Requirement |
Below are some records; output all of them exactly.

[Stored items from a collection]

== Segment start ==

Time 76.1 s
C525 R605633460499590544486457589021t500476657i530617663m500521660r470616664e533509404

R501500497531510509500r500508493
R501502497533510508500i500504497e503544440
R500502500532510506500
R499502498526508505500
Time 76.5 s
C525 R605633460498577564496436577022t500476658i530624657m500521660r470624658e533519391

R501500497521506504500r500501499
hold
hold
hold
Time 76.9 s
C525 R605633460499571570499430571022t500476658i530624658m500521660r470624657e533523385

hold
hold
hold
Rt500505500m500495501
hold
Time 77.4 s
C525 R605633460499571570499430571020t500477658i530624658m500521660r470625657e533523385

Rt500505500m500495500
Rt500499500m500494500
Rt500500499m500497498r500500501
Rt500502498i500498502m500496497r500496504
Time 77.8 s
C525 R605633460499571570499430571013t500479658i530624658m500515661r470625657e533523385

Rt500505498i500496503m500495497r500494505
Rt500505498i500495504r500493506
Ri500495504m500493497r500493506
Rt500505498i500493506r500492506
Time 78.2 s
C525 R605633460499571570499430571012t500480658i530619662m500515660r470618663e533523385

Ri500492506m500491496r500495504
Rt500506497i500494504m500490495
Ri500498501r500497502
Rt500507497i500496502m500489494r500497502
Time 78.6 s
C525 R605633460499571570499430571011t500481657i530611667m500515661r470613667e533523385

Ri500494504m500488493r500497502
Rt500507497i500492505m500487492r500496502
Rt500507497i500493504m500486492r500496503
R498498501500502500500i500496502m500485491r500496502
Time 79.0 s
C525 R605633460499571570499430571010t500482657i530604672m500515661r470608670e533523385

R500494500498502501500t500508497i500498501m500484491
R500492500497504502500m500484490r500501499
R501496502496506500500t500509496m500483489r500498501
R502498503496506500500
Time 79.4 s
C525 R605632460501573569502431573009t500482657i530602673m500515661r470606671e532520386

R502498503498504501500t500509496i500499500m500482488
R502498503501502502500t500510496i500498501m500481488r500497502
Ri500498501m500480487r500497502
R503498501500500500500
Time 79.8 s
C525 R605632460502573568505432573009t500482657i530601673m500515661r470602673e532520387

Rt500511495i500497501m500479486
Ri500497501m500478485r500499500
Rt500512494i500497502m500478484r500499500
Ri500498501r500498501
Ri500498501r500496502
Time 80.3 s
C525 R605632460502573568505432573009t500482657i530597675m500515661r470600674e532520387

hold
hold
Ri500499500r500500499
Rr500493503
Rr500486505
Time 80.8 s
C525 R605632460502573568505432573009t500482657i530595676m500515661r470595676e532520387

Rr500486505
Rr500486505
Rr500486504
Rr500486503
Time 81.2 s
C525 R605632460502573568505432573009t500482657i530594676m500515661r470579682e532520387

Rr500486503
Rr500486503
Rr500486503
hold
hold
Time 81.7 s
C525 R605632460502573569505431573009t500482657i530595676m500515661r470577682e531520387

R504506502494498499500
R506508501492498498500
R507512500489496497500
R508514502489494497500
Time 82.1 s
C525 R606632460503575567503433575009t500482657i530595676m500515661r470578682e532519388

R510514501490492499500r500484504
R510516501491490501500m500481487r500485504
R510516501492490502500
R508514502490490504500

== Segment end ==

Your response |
Time 76.1 s
C525 R605633460499590544486457589021t500476657i530617663m500521660r470616664e533509404

R501500497531510509500r500508493
R501502497533510508500i500504497e503544440
R500502500532510506500
R499502498526508505500
Time 76.5 s
C525 R605633460498577564496436577022t500476658i530624657m500521660r470624658e533519391

R501500497521506504500r500501499
hold
hold
hold
Time 76.9 s
C525 R605633460499571570499430571022t500476658i530624658m500521660r470624657e533523385

hold
hold
hold
Rt500505500m500495501
hold
Time 77.4 s
C525 R605633460499571570499430571020t500477658i530624658m500521660r470625657e533523385

Rt500505500m500495500
Rt500499500m500494500
Rt500500499m500497498r500500501
Rt500502498i500498502m500496497r500496504
Time 77.8 s
C525 R605633460499571570499430571013t500479658i530624658m500515661r470625657e533523385

Rt500505498i500496503m500495497r500494505
Rt500505498i500495504r500493506
Ri500495504m500493497r500493506
Rt500505498i500493506r500492506
Time 78.2 s
C525 R605633460499571570499430571012t500480658i530619662m500515660r470618663e533523385

Ri500492506m500491496r500495504
Rt500506497i500494504m500490495
Ri500498501r500497502
Rt500507497i500496502m500489494r500497502
Time 78.6 s
C525 R605633460499571570499430571011t500481657i530611667m500515661r470613667e533523385

Ri500494504m500488493r500497502
Rt500507497i500492505m500487492r500496502
Rt500507497i500493504m500486492r500496503
R498498501500502500500i500496502m500485491r500496502
Time 79.0 s
C525 R605633460499571570499430571010t500482657i530604672m500515661r470608670e533523385

R500494500498502501500t500508497i500498501m500484491
R500492500497504502500m500484490r500501499
R501496502496506500500t500509496m500483489r500498501
R502498503496506500500
Time 79.4 s
C525 R605632460501573569502431573009t500482657i530602673m500515661r470606671e532520386

R502498503498504501500t500509496i500499500m500482488
R502498503501502502500t500510496i500498501m500481488r500497502
Ri500498501m500480487r500497502
R503498501500500500500
Time 79.8 s
C525 R605632460502573568505432573009t500482657i530601673m500515661r470602673e532520387

Rt500511495i500497501m500479486
Ri500497501m500478485r500499500
Rt500512494i500497502m500478484r500499500
Ri500498501r500498501
Ri500498501r500496502
Time 80.3 s
C525 R605632460502573568505432573009t500482657i530597675m500515661r470600674e532520387

hold
hold
Ri500499500r500500499
Rr500493503
Rr500486505
Time 80.8 s
C525 R605632460502573568505432573009t500482657i530595676m500515661r470595676e532520387

Rr500486505
Rr500486505
Rr500486504
Rr500486503
Time 81.2 s
C525 R605632460502573568505432573009t500482657i530594676m500515661r470579682e532520387

Rr500486503
Rr500486503
Rr500486503
hold
hold
Time 81.7 s
C525 R605632460502573569505431573009t500482657i530595676m500515661r470577682e531520387

R504506502494498499500
R506508501492498498500
R507512500489496497500
R508514502489494497500
Time 82.1 s
C525 R606632460503575567503433575009t500482657i530595676m500515661r470578682e532519388

R510514501490492499500r500484504
R510516501491490501500m500481487r500485504
R510516501492490502500
R508514502490490504500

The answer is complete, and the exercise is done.